可能也知道自己难逃一劫,时间把她从黑名单里放出来了。
电话没想几声就有人接, 那声怯生生的“嬢嬢”实在喊得简直不像时间本人。
时光只说了四个字:“你的地址。”
那头答非所问:“嬢, 我要读书的, 你借我钱我把大学读完好不好?”
“你现在没资格跟我谈条件,你的地址。”时光重复。
“我在你住的酒店……在一楼等你。”她沮丧着说。
?
时光挂断电话,觉得诧异。
她在房间里空坐了大概五来分钟,还没见叶慎独回来,踌躇片刻,穿上羽绒服后自己先出去了。

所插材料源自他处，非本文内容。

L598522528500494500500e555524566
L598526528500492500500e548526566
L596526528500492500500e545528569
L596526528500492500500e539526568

结果等她去到一楼时,发现叶慎独就在大堂,跟他一起同在的,有时间,还有……江泊淮?
第一次见姓江的,他穿着灰色的休闲装,鼻梁上架着副金丝镜框。长相跟叶慎独比起来,虽没那么锋利压迫,但也属于“相貌牛逼症”那一类人。
他那具言笑晏晏的面孔,时光看着不踏实。
对方看见她,先站起来打招呼:“时小姐。”
她没理他,越过他直径走到时间面前,冷声道:“你怎么打算?”
时间自认理亏,埋着头,声音很轻,“我听你安排,只要你不生气。”
什么不学,学了一身见风使舵的臭毛病。
时光这会儿才正眼望向江泊淮,正色道:“江先生的私事我无权干涉,但如果你想玩的话,还请放过时间,她蠢,不是你的下酒菜。”
时间:“……”
江泊淮看了眼始终看好戏的叶慎独,也不恼,微笑道:“时小姐严重。”
关于时间,他只字不提。这样的人,不是玩玩是什么?
可能是只要当上长辈,就会有种对晚辈恨铁不成钢的条件反射。
时光暼了眼没出息的侄女儿,拉着她就走。
“去哪里?”
叶慎独的声音在这时候才响起,没什么情绪,单纯发问。
时光回头,对上他的眼,简单说:“去玩。”
他顿了顿,微微点头:“好,注意安全。”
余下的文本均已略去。